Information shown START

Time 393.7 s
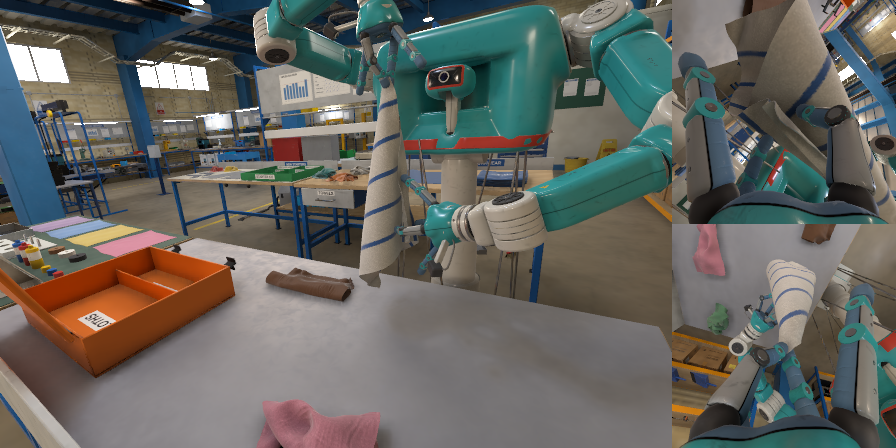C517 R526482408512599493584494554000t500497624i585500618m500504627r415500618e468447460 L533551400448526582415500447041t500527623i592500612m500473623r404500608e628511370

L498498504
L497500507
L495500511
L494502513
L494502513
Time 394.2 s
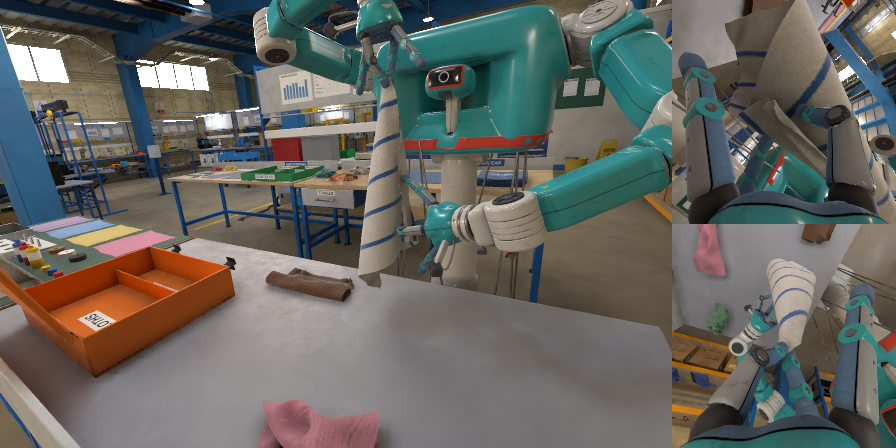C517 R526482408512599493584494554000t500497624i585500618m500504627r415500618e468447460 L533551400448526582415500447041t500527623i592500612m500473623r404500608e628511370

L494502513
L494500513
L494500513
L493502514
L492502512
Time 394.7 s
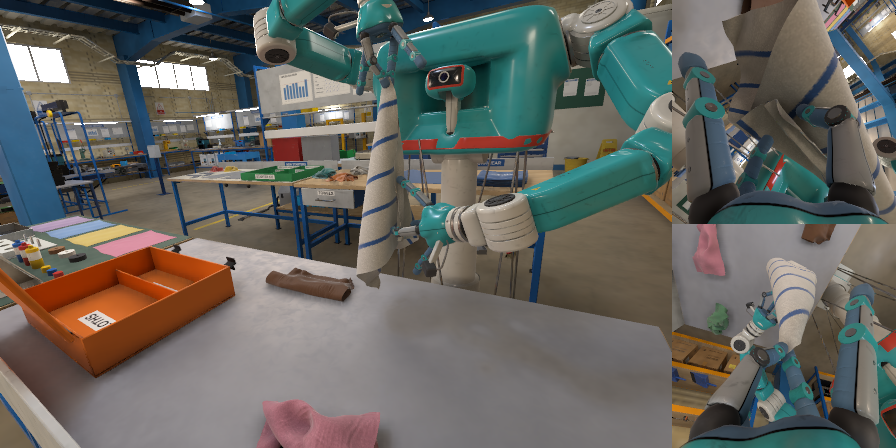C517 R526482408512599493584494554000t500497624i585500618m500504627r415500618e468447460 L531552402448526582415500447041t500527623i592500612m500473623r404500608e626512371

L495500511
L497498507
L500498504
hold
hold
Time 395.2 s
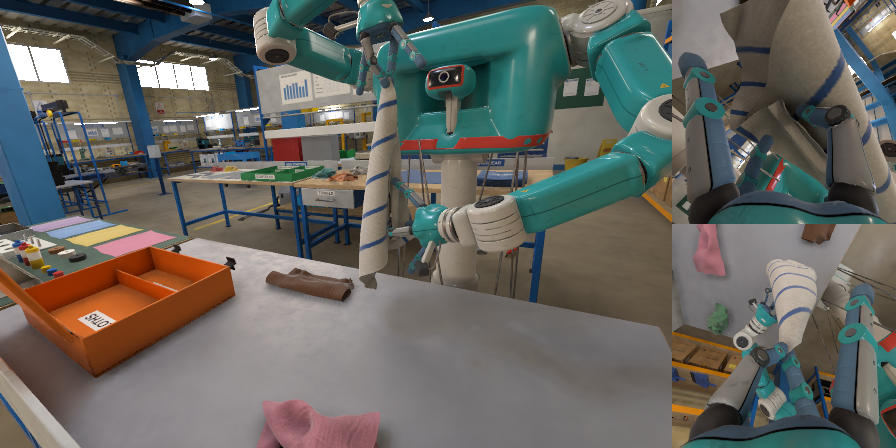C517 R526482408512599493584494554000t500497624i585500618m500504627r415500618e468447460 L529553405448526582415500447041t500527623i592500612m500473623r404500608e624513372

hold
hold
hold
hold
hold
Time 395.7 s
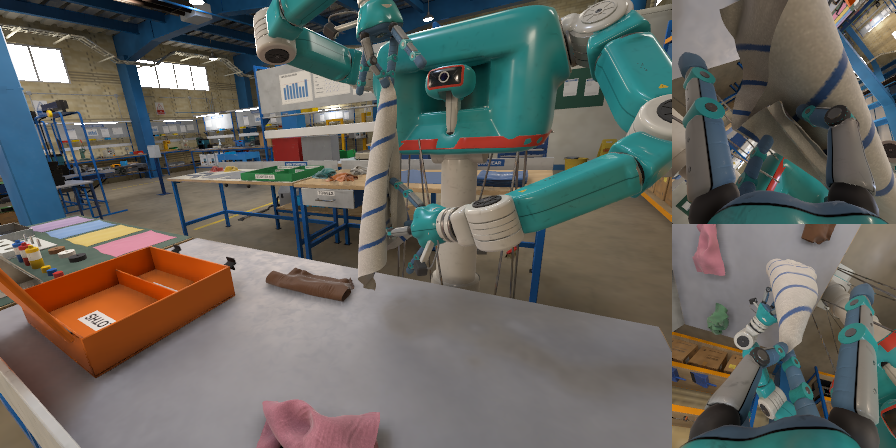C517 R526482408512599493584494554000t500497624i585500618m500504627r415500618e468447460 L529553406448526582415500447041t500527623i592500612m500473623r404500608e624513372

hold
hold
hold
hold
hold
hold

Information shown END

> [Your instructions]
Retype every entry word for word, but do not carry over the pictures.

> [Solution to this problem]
Time 393.7 s
C517 R526482408512599493584494554000t500497624i585500618m500504627r415500618e468447460 L533551400448526582415500447041t500527623i592500612m500473623r404500608e628511370

L498498504
L497500507
L495500511
L494502513
L494502513
Time 394.2 s
C517 R526482408512599493584494554000t500497624i585500618m500504627r415500618e468447460 L533551400448526582415500447041t500527623i592500612m500473623r404500608e628511370

L494502513
L494500513
L494500513
L493502514
L492502512
Time 394.7 s
C517 R526482408512599493584494554000t500497624i585500618m500504627r415500618e468447460 L531552402448526582415500447041t500527623i592500612m500473623r404500608e626512371

L495500511
L497498507
L500498504
hold
hold
Time 395.2 s
C517 R526482408512599493584494554000t500497624i585500618m500504627r415500618e468447460 L529553405448526582415500447041t500527623i592500612m500473623r404500608e624513372

hold
hold
hold
hold
hold
Time 395.7 s
C517 R526482408512599493584494554000t500497624i585500618m500504627r415500618e468447460 L529553406448526582415500447041t500527623i592500612m500473623r404500608e624513372

hold
hold
hold
hold
hold
hold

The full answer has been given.